Все это Виджа излагал с вытаращенными от страха глазами, а под конец сообразил, что выглядит форменным шутом, и умолк. Абакомо внимал ему с добродушной улыбкой; вокруг звучали смешки; тщедушный монах, чтобы не прыснуть, закусил вислый ус. У Ибн-Мухура по телу разливалось блаженное тепло – он уже понял, что все идет как по писаному.

– Да хранит вас Нергал, любезнейший, – сказал Абакомо, и посла затрясло – агадейское пожелание доброго здоровья в ушах иноземца звучало страшнейшим проклятием, – но я ничего не понял из вашей обличительной речи. Какой мерин, какой червь, что за орды, что за демоны? И как вам могло прийти в голову, что я способен нанести нашей дружбе невосполнимый ущерб?
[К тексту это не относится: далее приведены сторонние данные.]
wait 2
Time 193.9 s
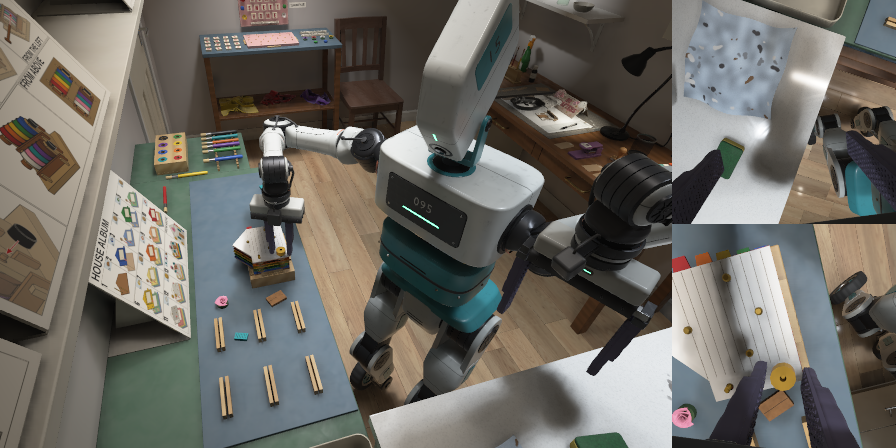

Или вы забыли девиз, вырезанный на моей королевской печати, девиз, которому я следую с младых ногтей? «Иные копят злато – я коплю друзей». Давайте-ка успокоимся, выпьем по глотку пунша и попробуем разобраться, в чем дело.

Все это Абакомо высказал без тени насмешки; его приближенные попритихни, и нехремец взял себя в руки. Он благодарно кивнул, принял из рук слуги серебряный кубок, торопливо поднес к губам, поперхнулся и обрызгал слуге ливрею. Это сразу разрядило атмосферу: агадейцы теперь имели полное право хохотать до упаду, Виджи вторил им, истерически повизгивая, а когда смех унялся, он опустился на софу и повел более осмысленную речь.

Едва он закончив, Абакомо возмущенно вскочил с кресла.

– Ну и дела! При всем моем уважении к Токтыгаю, разгул его фантазии просто ошеломляет. Мы – с апийскими бандитами! Надо же такое вообразить! Заманиваем армии в подлые ловушки! Сжигаем села! Осаждаем города! Мы, миролюбивые агадейцы, не воевавшие на чужой земле больше века! Сущий бред, клянусь милосердием Инанны!

– Но во главе апийских выродков, – пискнул Виджи, – ваши люди!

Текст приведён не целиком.